CKK wrote:Out of curiosity i looked up US and British strengths. US was 1,770,002. British and Canadian was 1,072,717. US KIA was 104,812. Brithish and Canadian KIA was 41,044. Glad to see you didn't need any help. As for Stalin not being able to hold Western Europe? The communists held Eastern Europe for 50 years. What was going to stop them from holding Western Europe?
Interesting article here in that respect
Statistical confusion – whose troops actually did the fighting in World War Two
But the really interesting thing was working out the numbers of Western Allied divisions deployed at any point in the war. I, like most others I suppose, knew that American units were not relevant until late1942, but I assumed they formed a large percentage of units in action fairly quickly after that. Certainly I had subconsciously fallen for the idea that by the time of the D-Day invasion the Americans were providing the bulk of the combat troops for the Western Allies. But apparently that is just another example of letting your pre-conceptions run away with you.
Throughout 1942 British Comonwealth troops were fighting, or seriously expecting to be attacked, in French North Africa, Libya, Egypt, Cyprus, Syria (torn between expecting airborne assault, and preparing to reinforce Turkey if that country was attacked), Iraq and Iran (German invasion from the north was attracting more British troop deployment until after Stalingrad than those facing Japan and Rommel combined), Madagascar (fighting the Vichy French to prevent them from inviting the Japanese in as they had done in Indochina), Ceylon (at the time of the Japanese naval raid that looked like it might prefigure and invasion), India, Burma, outposts of the East Indies, New Guinea, Australia, New Zealand, Fiji, and other Pacific Islands. A total of 30+ divisions in combat, and another 30+ expecting imminent attack. (This does not include yet another 30 odd British and Canadian divisions in the UK.) Apart from the Philippino forces surrendered early in the year, the Americans had a couple of divisions in action at Gaudalcanal after August, one in New Guinea by November, and late in November a few arrived in French North Africa.
In 1943 the Americans managed to get their numbers up to half a dozen divisions at the front in Europe and the same in the Pacific, but still not matching the British or Indian armies respectively, and barely matching the combined efforts of minor allies like the Free Poles, French, Greeks and Italians etc.
The war against Japan is even more deceptive, particularly if you fall for the fantasy that it was a ‘Pacific’ war.
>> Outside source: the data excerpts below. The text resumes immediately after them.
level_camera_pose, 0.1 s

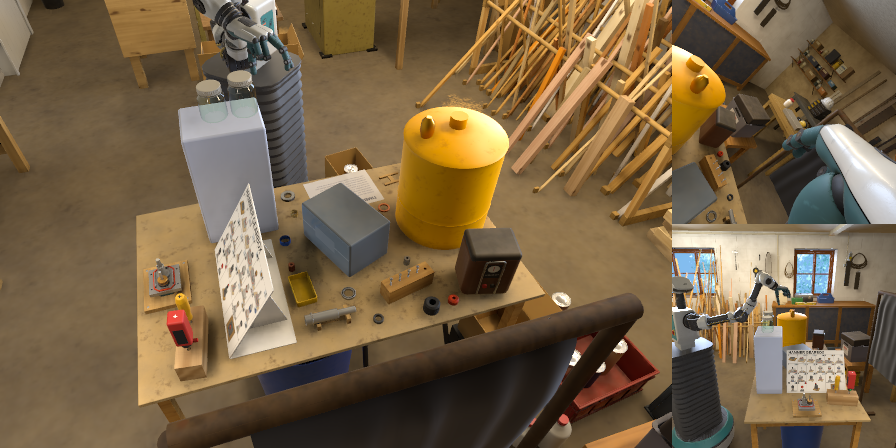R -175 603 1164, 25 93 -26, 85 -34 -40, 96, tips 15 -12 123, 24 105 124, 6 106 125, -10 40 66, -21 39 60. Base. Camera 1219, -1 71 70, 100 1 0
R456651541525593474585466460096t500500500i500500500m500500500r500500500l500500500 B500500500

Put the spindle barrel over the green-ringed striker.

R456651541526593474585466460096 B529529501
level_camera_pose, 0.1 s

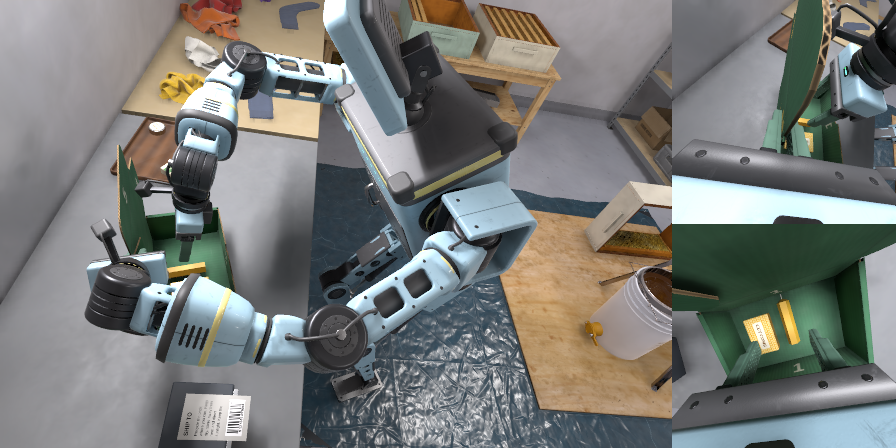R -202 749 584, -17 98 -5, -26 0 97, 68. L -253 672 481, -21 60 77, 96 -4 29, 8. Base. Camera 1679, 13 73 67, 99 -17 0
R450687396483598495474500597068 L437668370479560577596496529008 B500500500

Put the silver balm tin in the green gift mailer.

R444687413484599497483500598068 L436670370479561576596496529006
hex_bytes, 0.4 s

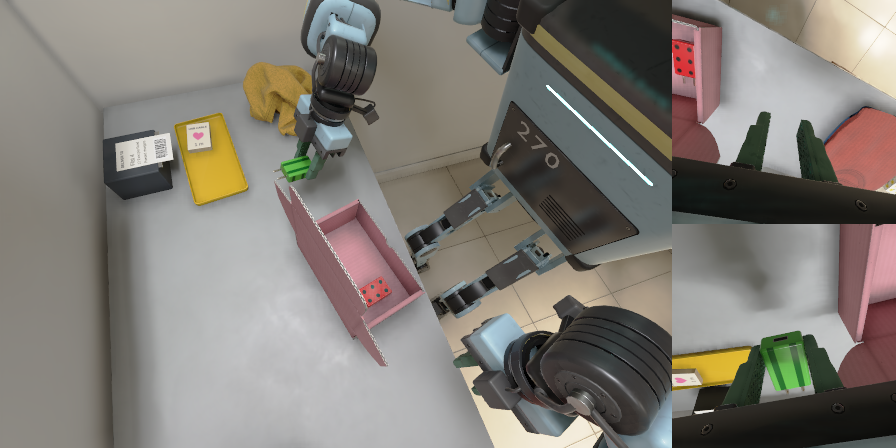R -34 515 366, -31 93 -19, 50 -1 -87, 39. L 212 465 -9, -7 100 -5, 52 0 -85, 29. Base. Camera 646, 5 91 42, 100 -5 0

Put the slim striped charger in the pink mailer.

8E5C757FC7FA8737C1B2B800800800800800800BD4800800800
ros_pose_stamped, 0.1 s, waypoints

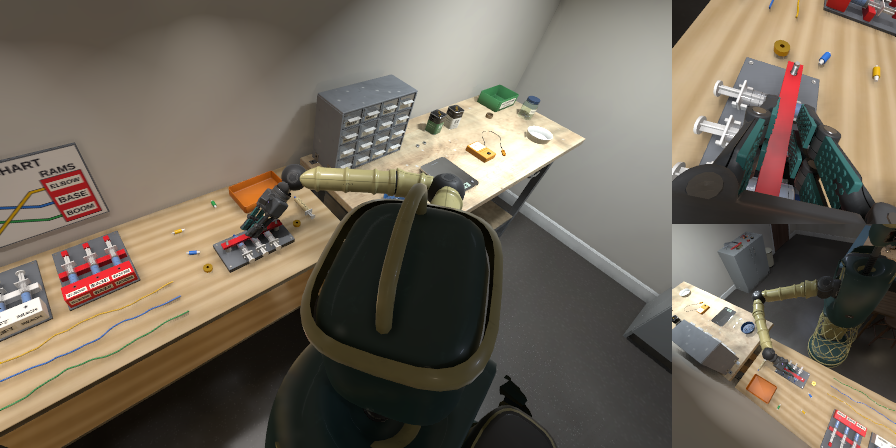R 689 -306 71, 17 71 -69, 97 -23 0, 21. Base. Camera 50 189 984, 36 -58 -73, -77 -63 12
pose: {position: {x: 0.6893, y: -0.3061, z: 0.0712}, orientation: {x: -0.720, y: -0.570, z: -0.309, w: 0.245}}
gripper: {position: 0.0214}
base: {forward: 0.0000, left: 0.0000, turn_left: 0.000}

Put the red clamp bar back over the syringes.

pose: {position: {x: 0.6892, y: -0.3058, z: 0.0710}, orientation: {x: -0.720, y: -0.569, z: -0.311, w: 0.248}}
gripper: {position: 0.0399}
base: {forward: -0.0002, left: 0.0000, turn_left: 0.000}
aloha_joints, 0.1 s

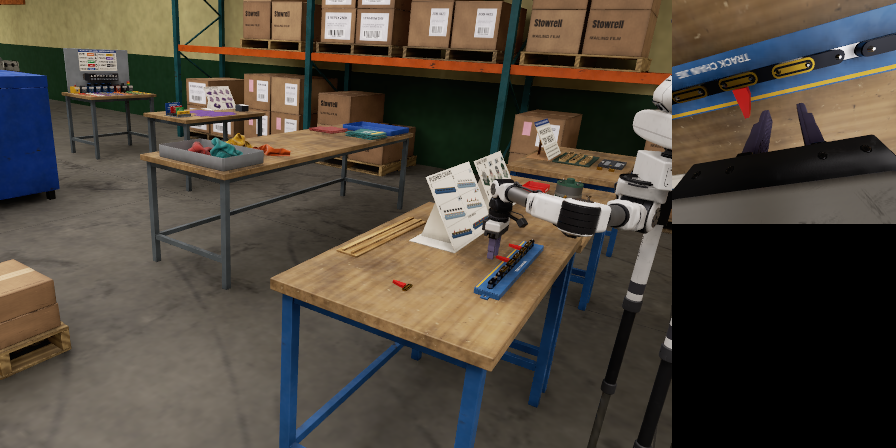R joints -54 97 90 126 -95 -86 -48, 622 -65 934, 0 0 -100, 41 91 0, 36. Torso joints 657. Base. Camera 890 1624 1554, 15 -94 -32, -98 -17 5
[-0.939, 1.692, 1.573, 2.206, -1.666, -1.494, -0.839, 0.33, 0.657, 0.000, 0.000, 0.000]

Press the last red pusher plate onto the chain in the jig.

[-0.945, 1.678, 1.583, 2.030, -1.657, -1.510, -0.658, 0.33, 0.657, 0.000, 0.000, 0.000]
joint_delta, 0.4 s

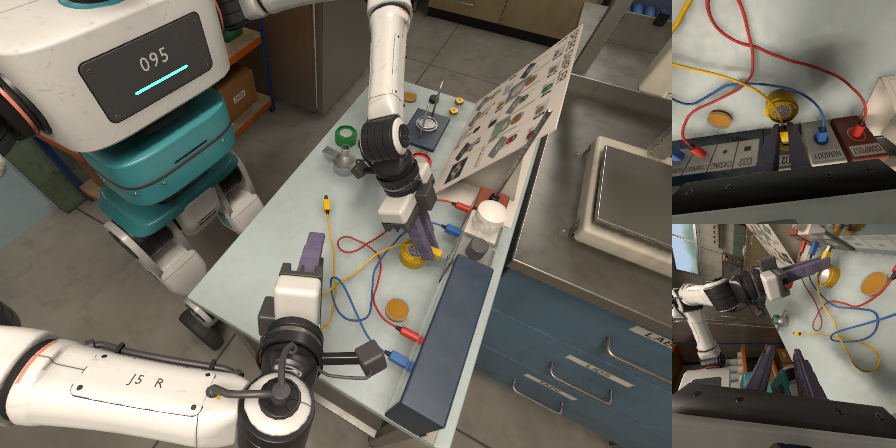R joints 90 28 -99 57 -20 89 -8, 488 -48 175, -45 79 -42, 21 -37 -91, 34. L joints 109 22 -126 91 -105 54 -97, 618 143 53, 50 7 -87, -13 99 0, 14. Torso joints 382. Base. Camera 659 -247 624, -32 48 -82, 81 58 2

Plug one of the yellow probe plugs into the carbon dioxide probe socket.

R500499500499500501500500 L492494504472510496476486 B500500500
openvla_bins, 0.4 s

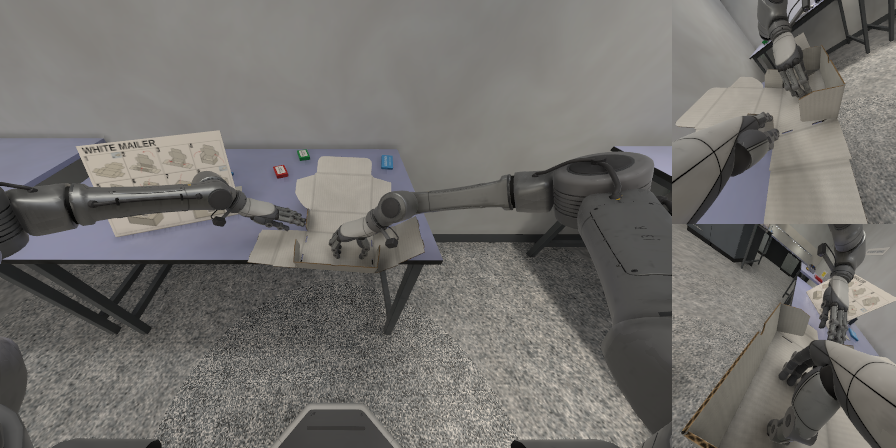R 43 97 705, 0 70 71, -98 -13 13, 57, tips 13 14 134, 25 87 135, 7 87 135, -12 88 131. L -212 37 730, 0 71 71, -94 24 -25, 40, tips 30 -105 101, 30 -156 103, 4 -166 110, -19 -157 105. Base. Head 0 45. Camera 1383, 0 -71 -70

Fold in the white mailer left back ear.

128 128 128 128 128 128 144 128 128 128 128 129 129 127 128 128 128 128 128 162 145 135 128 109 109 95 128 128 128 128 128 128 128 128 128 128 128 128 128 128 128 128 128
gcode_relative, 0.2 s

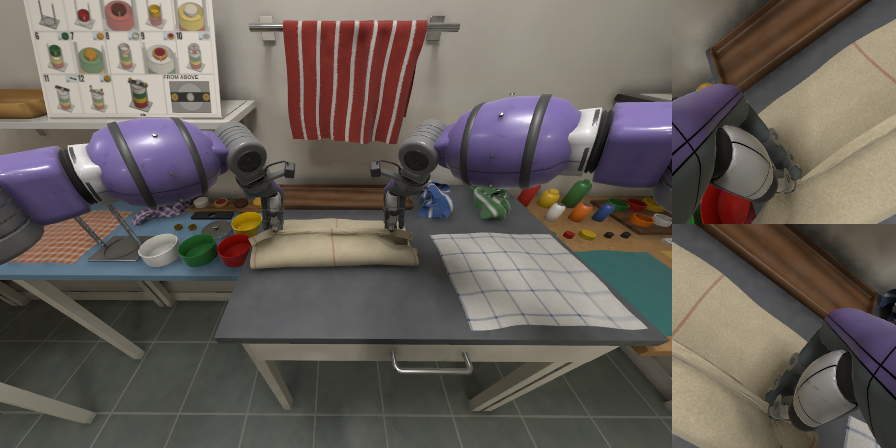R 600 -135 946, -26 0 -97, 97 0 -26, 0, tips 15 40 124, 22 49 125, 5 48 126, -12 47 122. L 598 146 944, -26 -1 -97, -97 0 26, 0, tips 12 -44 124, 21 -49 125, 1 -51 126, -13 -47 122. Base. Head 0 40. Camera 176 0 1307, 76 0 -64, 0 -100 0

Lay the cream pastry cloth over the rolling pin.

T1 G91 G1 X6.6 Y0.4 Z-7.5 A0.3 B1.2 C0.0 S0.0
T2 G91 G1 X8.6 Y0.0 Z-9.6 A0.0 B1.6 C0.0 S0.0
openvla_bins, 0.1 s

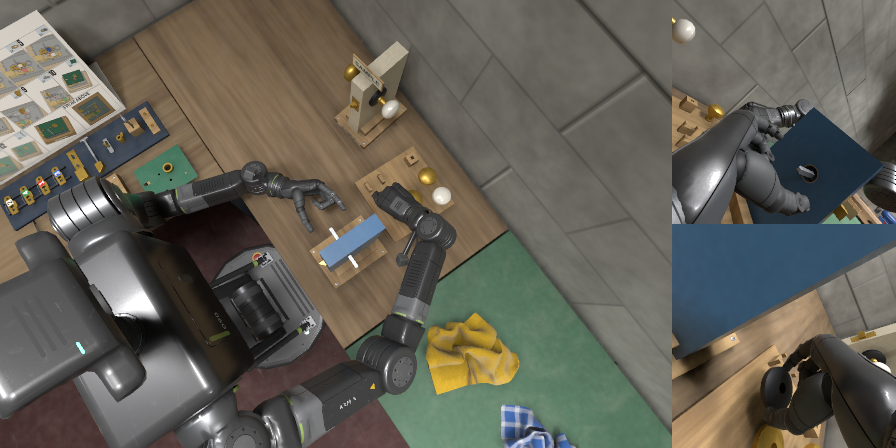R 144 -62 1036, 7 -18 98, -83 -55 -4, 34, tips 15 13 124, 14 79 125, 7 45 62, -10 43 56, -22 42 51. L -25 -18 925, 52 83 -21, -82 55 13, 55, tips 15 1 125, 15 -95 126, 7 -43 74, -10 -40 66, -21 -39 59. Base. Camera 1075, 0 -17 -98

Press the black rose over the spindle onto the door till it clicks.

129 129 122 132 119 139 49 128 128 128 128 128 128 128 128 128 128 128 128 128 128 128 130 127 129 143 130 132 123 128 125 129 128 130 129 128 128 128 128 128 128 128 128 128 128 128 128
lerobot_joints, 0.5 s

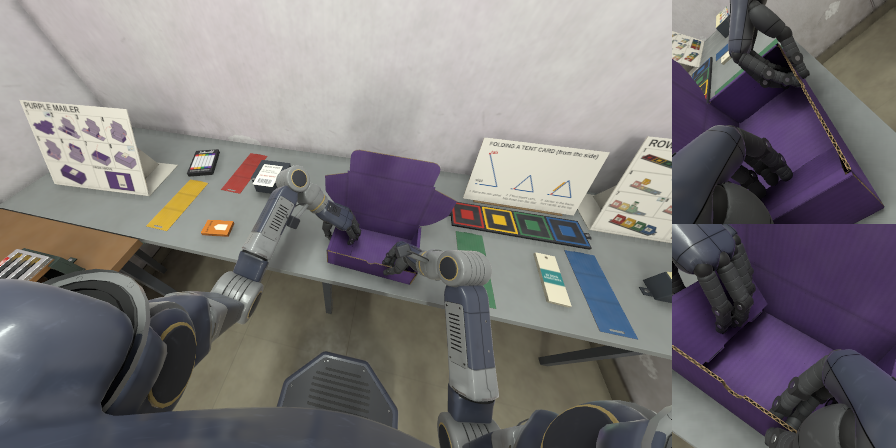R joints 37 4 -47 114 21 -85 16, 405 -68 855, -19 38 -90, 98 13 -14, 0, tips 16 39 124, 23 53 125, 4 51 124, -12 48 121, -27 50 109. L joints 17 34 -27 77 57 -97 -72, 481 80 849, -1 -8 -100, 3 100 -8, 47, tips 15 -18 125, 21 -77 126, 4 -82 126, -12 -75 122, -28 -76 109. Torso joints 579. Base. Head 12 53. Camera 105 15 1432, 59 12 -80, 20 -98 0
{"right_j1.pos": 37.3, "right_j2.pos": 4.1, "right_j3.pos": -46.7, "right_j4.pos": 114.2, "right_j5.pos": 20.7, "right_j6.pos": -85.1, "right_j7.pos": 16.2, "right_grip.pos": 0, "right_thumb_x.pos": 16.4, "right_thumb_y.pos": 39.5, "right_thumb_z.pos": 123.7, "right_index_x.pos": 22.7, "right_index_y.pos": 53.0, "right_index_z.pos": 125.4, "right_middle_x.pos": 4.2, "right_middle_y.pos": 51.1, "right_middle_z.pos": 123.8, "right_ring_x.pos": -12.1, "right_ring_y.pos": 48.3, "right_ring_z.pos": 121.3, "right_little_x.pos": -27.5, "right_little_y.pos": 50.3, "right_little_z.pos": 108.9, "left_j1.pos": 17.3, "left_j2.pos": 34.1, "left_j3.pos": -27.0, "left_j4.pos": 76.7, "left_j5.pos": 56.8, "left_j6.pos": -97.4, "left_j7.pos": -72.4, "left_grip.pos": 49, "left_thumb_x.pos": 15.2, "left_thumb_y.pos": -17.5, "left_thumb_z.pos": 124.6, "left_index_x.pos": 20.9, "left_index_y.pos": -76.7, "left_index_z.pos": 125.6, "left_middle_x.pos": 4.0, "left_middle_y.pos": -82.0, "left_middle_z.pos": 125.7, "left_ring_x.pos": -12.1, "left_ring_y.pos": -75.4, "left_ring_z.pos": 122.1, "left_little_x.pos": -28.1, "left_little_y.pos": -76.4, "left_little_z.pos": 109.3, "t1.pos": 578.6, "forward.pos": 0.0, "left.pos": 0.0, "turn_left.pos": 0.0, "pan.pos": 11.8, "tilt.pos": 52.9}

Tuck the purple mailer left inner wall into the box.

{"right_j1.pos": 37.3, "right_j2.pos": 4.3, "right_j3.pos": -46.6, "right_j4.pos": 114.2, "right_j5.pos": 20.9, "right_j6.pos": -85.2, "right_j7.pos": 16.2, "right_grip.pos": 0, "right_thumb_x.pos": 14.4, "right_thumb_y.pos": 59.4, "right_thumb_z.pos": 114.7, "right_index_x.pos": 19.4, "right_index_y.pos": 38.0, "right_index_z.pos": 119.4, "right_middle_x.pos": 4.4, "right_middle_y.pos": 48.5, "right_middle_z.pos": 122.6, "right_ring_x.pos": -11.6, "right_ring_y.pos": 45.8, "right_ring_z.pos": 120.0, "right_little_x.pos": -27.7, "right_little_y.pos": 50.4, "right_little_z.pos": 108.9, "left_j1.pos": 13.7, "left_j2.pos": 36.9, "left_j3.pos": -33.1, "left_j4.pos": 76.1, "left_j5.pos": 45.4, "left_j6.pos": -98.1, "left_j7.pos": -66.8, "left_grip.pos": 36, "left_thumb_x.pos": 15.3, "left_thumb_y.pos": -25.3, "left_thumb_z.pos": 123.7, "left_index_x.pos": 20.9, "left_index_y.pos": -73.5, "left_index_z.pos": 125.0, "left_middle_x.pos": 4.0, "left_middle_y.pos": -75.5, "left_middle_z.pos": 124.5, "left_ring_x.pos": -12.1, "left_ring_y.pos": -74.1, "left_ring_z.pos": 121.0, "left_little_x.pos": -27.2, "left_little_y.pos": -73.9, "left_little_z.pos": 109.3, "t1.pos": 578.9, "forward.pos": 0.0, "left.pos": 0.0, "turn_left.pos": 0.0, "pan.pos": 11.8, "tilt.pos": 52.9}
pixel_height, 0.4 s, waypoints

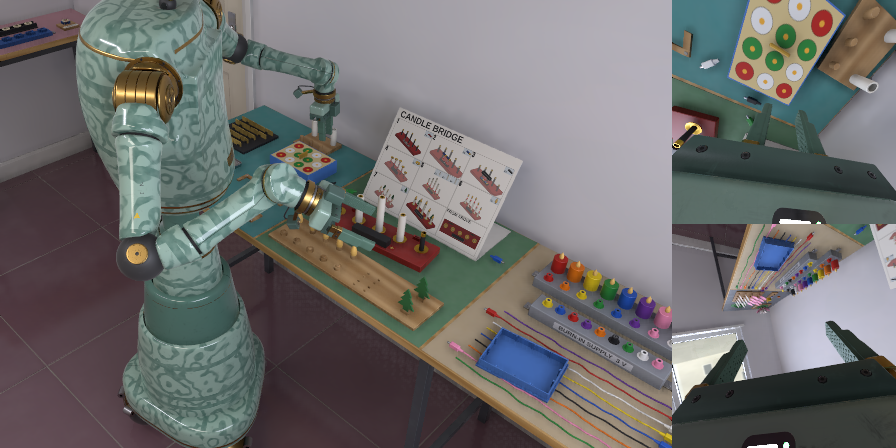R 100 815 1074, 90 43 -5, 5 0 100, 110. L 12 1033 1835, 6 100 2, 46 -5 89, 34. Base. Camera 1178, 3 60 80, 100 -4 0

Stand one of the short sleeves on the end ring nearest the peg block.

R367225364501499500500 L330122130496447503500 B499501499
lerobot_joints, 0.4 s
Leaving aside the supposed millions of Chinese, the British Empire and Commonwealth already had more than a million men at the front in India, Burma, Malaysia, New Guinea, Indonesia, and in the Pacific Islands, before the Americans had introduced more than a few divisions. Again, it is almost 1945, less than 10 months before the Japanese surrender, before the Phillipines campaign actually saw an entire American army (the 6th) deployed at a single time, instead of just a division fighting on this island for a month, and two or three on that for a few months. Until well into 1943 the Australian Army alone deployed more ground fighting troops against the Japanese than the Americans.
The Americans never put more troops into combat against the Japanese at any point than just the Indian Army (which had a total of 32 divisions at its height, several in Europe or the Middle East, but many of which eventually faced Japan).
On a worldwide scale, the point at which the Americans fielded more troops than just the other Western allies (leaving aside the Russians and Chinese, the Hungarians, Rumanians, Yugoslavs, and all the others who fought the Axis), was… well never.
The British Commonwealth alone fielded over 100 divisions in 1942 (though admittedly many were weaker garrison forces than proper mechanised field divisions), compared to the American total of 88 by the end of the war. The French had fielded 100 in 1940, and were to field 20+ again just in France by the end of the war. In fact the largely forgotten minor allies, the Free Poles, the Free Italian combat Groups, the Brigades of Free Greeks, Belgians, Dutch, etc, and the South African divisions, the New Zealand divisions, and the Brazilian division, had between them outnumbered the total American commitment to combat in Europe before the last four months of 1944. Add in the British, Canadians and Free French, and the American commitment before mid 1944 looks rather less impressive than is justified by the hype.